Cansina is a Web Content Discovery Application.
It is well known Web applications don't publish all their resources or public links, so the only way to discover these resources is requesting for them and check the response.
Cansina duty is to help you making requests and filtering and inspecting the responses to tell apart if it is an existing resource or just an annoying or disguised 404.
Feature requests and comments are welcome.
Cansina is included in BlackArch Linux, give it a try!
pip install cansina
If you don't want to pollute your environment to try cansina just create a virtual env
Wiki is full of documentation and examples. But as a fast example:
cansina -u <site_url> -p <payload_file>
Help summary:
cansina -h
- Data persistence with sqlite database
- Optional output in CSV format
- Multithreading
- Multiextension
- Custom headers
- Multiple wordlists from directories
- Content detection
- Filter results by size
- Filter results by content
- URL pattern (***) to interpolate strings
- SSL support
- Proxy support
- Basic Authentication
- Cookie jar
- Resuming
- Path recursion
- Persistent connections
- Complementary tools
Wanna make Cansina run faster? Grab my cup of coffee.
Cansina downloads page content for inspection by default (Yep, Cansina does not racing for speed). but you can disable GET requests and make them HEAD (no body page download). Also, do no print the fancy terminal interface (you will lost some hackish points).
- Put -H to make requests lighter
- Put --no-progress to print no fancy information in the screen
- Raise default threads to ten with -t 10 (or even more if you don't mind noise and faulty tries)
Cansina integrates a tree viewer (thanks to asciitree package) to output a project sqlite base stored results (http 200 status code by now).

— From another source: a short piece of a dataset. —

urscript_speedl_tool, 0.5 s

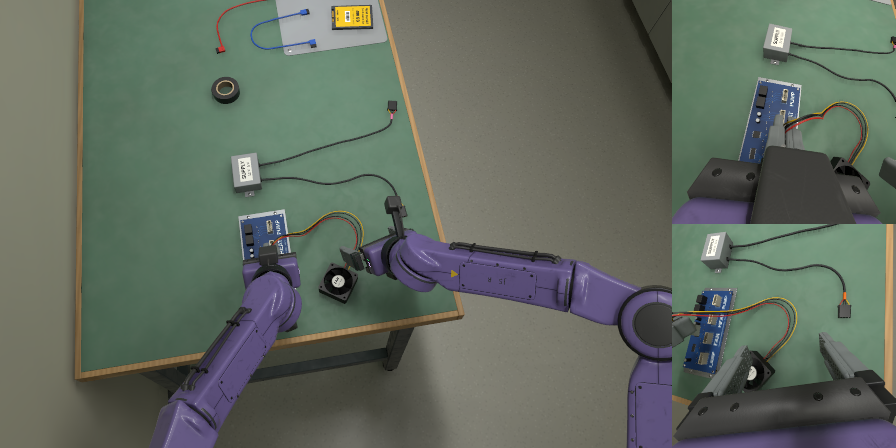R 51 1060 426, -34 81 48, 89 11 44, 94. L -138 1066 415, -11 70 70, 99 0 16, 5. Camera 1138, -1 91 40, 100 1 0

cansina -V output/http_testphp.vulnweb.com.sqlite
This tool is intended to be used in a fair and legal context, meaning, for example, a penetration testing for which you have been provided previous authorization.
One of its legitimate uses might be the one described in the following article:
Untested in Windows. It should work with --no-progress
License: GNU General Public License, version 3 or later; see LICENSE.txt included in this archive for details.